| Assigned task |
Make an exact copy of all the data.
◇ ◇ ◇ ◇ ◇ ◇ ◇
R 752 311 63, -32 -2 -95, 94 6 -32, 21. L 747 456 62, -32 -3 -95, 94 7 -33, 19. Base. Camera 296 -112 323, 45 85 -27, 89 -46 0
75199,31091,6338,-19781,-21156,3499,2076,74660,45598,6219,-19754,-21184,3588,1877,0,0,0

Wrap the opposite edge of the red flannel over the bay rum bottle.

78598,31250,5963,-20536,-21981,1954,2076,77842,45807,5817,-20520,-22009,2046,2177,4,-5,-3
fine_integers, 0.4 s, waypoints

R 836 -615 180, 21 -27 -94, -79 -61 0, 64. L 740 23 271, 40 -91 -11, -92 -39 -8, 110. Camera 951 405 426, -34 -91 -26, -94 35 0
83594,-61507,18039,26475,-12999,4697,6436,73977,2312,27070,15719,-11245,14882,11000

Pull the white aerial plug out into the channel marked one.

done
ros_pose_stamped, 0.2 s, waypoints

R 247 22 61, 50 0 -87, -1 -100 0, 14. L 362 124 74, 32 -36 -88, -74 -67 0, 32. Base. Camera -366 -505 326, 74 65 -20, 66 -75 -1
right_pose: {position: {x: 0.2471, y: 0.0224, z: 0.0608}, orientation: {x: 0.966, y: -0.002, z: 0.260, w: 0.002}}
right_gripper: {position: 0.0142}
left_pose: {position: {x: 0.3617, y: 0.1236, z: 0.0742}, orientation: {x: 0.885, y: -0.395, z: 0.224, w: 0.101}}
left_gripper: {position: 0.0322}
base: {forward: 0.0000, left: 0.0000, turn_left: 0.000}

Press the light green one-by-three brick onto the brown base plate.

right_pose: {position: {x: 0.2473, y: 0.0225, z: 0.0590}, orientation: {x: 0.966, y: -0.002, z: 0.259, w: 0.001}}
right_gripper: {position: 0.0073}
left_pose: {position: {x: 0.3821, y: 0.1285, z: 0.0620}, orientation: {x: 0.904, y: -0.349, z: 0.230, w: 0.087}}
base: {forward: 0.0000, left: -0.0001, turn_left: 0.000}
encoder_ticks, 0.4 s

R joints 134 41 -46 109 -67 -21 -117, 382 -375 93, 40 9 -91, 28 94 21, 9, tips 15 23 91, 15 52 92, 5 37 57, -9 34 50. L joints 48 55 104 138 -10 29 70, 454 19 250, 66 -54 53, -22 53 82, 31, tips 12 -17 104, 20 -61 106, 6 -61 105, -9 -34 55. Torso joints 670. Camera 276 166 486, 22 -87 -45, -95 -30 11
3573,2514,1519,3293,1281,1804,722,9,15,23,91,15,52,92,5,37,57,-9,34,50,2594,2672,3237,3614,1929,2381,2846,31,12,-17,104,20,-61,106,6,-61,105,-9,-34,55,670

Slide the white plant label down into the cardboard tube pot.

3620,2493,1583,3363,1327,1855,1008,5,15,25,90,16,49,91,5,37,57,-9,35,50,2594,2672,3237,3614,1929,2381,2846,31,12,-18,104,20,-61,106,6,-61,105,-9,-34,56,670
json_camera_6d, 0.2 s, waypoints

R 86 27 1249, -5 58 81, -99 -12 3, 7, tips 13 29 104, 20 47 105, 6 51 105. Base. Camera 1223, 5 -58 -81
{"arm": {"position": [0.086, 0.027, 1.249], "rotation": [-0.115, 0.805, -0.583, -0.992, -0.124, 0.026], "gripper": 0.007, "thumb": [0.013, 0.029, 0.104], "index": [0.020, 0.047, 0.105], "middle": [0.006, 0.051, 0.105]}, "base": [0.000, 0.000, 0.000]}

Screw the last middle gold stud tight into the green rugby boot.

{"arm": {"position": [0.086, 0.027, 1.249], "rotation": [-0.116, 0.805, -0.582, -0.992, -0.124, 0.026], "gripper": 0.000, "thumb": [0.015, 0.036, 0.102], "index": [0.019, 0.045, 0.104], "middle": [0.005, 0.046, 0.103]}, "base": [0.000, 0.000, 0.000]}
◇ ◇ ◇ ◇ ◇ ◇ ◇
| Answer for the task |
R 752 311 63, -32 -2 -95, 94 6 -32, 21. L 747 456 62, -32 -3 -95, 94 7 -33, 19. Base. Camera 296 -112 323, 45 85 -27, 89 -46 0
75199,31091,6338,-19781,-21156,3499,2076,74660,45598,6219,-19754,-21184,3588,1877,0,0,0

Wrap the opposite edge of the red flannel over the bay rum bottle.

78598,31250,5963,-20536,-21981,1954,2076,77842,45807,5817,-20520,-22009,2046,2177,4,-5,-3
fine_integers, 0.4 s, waypoints

R 836 -615 180, 21 -27 -94, -79 -61 0, 64. L 740 23 271, 40 -91 -11, -92 -39 -8, 110. Camera 951 405 426, -34 -91 -26, -94 35 0
83594,-61507,18039,26475,-12999,4697,6436,73977,2312,27070,15719,-11245,14882,11000

Pull the white aerial plug out into the channel marked one.

done
ros_pose_stamped, 0.2 s, waypoints

R 247 22 61, 50 0 -87, -1 -100 0, 14. L 362 124 74, 32 -36 -88, -74 -67 0, 32. Base. Camera -366 -505 326, 74 65 -20, 66 -75 -1
right_pose: {position: {x: 0.2471, y: 0.0224, z: 0.0608}, orientation: {x: 0.966, y: -0.002, z: 0.260, w: 0.002}}
right_gripper: {position: 0.0142}
left_pose: {position: {x: 0.3617, y: 0.1236, z: 0.0742}, orientation: {x: 0.885, y: -0.395, z: 0.224, w: 0.101}}
left_gripper: {position: 0.0322}
base: {forward: 0.0000, left: 0.0000, turn_left: 0.000}

Press the light green one-by-three brick onto the brown base plate.

right_pose: {position: {x: 0.2473, y: 0.0225, z: 0.0590}, orientation: {x: 0.966, y: -0.002, z: 0.259, w: 0.001}}
right_gripper: {position: 0.0073}
left_pose: {position: {x: 0.3821, y: 0.1285, z: 0.0620}, orientation: {x: 0.904, y: -0.349, z: 0.230, w: 0.087}}
base: {forward: 0.0000, left: -0.0001, turn_left: 0.000}
encoder_ticks, 0.4 s

R joints 134 41 -46 109 -67 -21 -117, 382 -375 93, 40 9 -91, 28 94 21, 9, tips 15 23 91, 15 52 92, 5 37 57, -9 34 50. L joints 48 55 104 138 -10 29 70, 454 19 250, 66 -54 53, -22 53 82, 31, tips 12 -17 104, 20 -61 106, 6 -61 105, -9 -34 55. Torso joints 670. Camera 276 166 486, 22 -87 -45, -95 -30 11
3573,2514,1519,3293,1281,1804,722,9,15,23,91,15,52,92,5,37,57,-9,34,50,2594,2672,3237,3614,1929,2381,2846,31,12,-17,104,20,-61,106,6,-61,105,-9,-34,55,670

Slide the white plant label down into the cardboard tube pot.

3620,2493,1583,3363,1327,1855,1008,5,15,25,90,16,49,91,5,37,57,-9,35,50,2594,2672,3237,3614,1929,2381,2846,31,12,-18,104,20,-61,106,6,-61,105,-9,-34,56,670
json_camera_6d, 0.2 s, waypoints

R 86 27 1249, -5 58 81, -99 -12 3, 7, tips 13 29 104, 20 47 105, 6 51 105. Base. Camera 1223, 5 -58 -81
{"arm": {"position": [0.086, 0.027, 1.249], "rotation": [-0.115, 0.805, -0.583, -0.992, -0.124, 0.026], "gripper": 0.007, "thumb": [0.013, 0.029, 0.104], "index": [0.020, 0.047, 0.105], "middle": [0.006, 0.051, 0.105]}, "base": [0.000, 0.000, 0.000]}

Screw the last middle gold stud tight into the green rugby boot.

{"arm": {"position": [0.086, 0.027, 1.249], "rotation": [-0.116, 0.805, -0.582, -0.992, -0.124, 0.026], "gripper": 0.000, "thumb": [0.015, 0.036, 0.102], "index": [0.019, 0.045, 0.104], "middle": [0.005, 0.046, 0.103]}, "base": [0.000, 0.000, 0.000]}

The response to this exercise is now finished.